Specular microscopy is widely used in the analysis of endothelial parameters in humans (Abib and Barreto Jr, 2001). In animals, this technique has already been used to evaluate the corneal endothelium of some species, including dogs (Gwin et al., 1982; Pigatto et al., 2006, 2008), cats (Franzen et al., 2010), chinchillas (Bercht et al., 2015), chickens (Albuquerque et al., 2015), pigs (Vargas et al., 2023), and cows (Azevedo et al., 2023), among other species. In addition to being useful for anatomical assessment, it is possible to use specular microscopy to study the safety of drugs and of corneal and intraocular surgical procedures (Eggeling et al., 2000; Nagatsuyu et al., 2014; Andrade et al., 2019; Terzariol et al., 2016). Using the microscope, specular parameters of the corneal endothelium can be quantified. Specular microscopy is also crucial in evaluating the endothelium before cataract surgery and in evaluating the donor cornea before transplantation.

The corneal endothelium of the equine species has been previously evaluated by non-contact specular microscopy (Andrew et al., 2001), confocal microscopy (Ledbetter and Scarlett, 2009), and optical microscopy (Faganello et al., 2016).

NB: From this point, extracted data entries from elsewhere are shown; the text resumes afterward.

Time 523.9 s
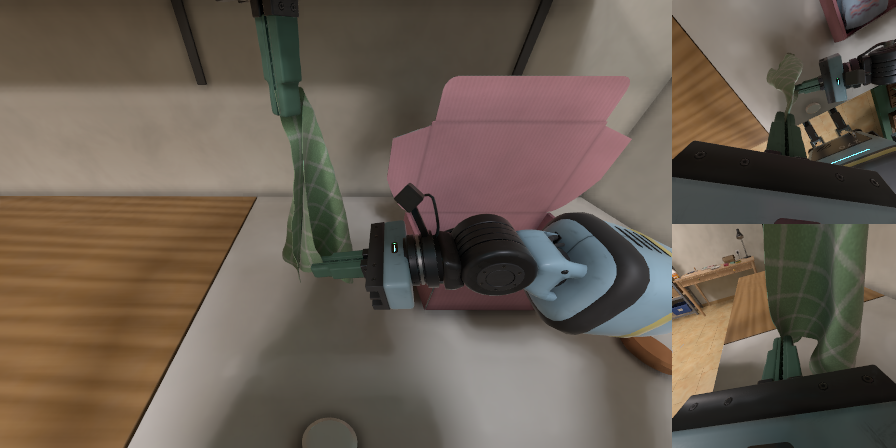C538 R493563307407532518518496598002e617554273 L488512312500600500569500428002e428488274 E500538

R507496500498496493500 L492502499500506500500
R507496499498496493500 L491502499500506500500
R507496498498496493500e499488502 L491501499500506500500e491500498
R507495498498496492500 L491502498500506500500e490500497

Despite these published articles, no studies related to the analysis of endothelial parameters in different regions of the cornea using contact specular microscopy have yet been carried out. The aim of this study was to evaluate the equine corneal endothelium with a contact specular microscope and to quantify the endothelial cell density (ECD) and cell morphology in different regions of the heathy cornea.

MATERIAL AND METHODS

This study was carried out in accordance with ARVO (Association for Research in Vision and Ophthalmology) standards and was approved by the Research Committee of the College of Veterinary of the Federal University of Rio Grande do Sul. A total of 24 healthy eye bulbs from 12 horses were studied; the horses were male or female with ages ranging between 18 and 21 years. The eyes were provided by a local slaughterhouse (xxx). Immediately after slaughter both eyes from each animal were enucleated and kept in individual identified humid chambers until examination with specular microscope. Before endothelial analysis, all eyes underwent an ophthalmic examination that included fluorescein testing (1% Sodium Fluorescein, Allergan, Brazil) and biomicroscopy with a portable slit lamp (Portable Slit lamp SL15, Kowa, Japan). Only eyes with transparent corneas and eyes with a negative fluorescein test were included in the research.

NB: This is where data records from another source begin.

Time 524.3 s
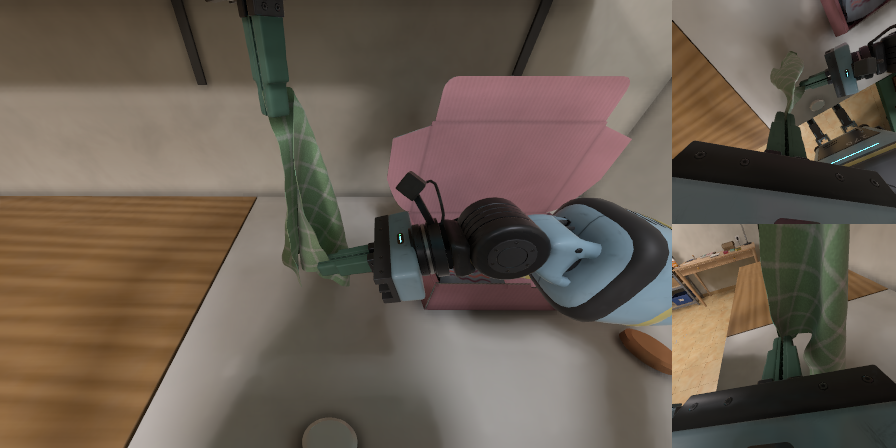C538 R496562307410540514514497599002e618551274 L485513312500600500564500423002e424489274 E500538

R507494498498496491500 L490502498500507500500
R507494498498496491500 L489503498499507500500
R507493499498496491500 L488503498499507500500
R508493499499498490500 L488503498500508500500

Endothelial microscopy was performed within two hours after enucleation using a specular contact microscope (Celmax, Medical Service®, Brazil). After being removed from the humid chamber, the eyes were fixed on a support adapted to the contact specular microscope. The cornea was lubricated with saline solution and the objective lens of the microscope was positioned over the central, superior, inferior, lateral, and medial regions of the cornea for digital photographic recording of the endothelium. Two specular micrographs were captured from each region of the cornea; from each image, 30 cells were analyzed and both ECD and cellular morphology (hexagonality) values were obtained. All assessments were carried out by the same evaluator, using a process in which the center of each cell was marked by the examiner and the ECD was automatically obtained.

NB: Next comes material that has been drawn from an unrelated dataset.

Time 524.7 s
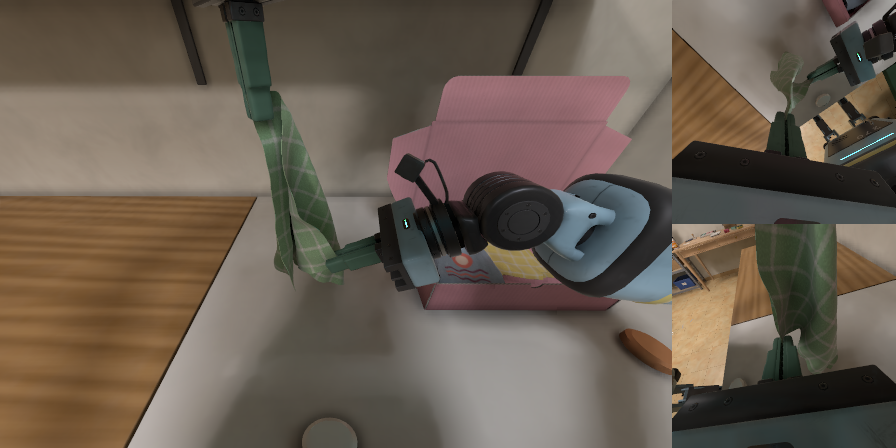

Quantitative variables with a normal distribution were described by mean and standard deviation and analyzed using the Analysis of Variance (ANOVA) test for repeated measures. A significance level of 5% was utilized, and all data were analyzed using the statistical program IBM* SPSS Statistics 21 (Statistical Package for the Social Sciences).

RESULTS

All enucleated eyes were included in this study. In images obtained using the contact specular microscope, it was possible to observe a regular pattern of polygonal cells with clear, uniform, and juxtaposed edges in all of regions that were studied (Fig. 1).

Figure 1
Specular microscopy of equine corneal endothelium. The center of selected endothelial cells was marked.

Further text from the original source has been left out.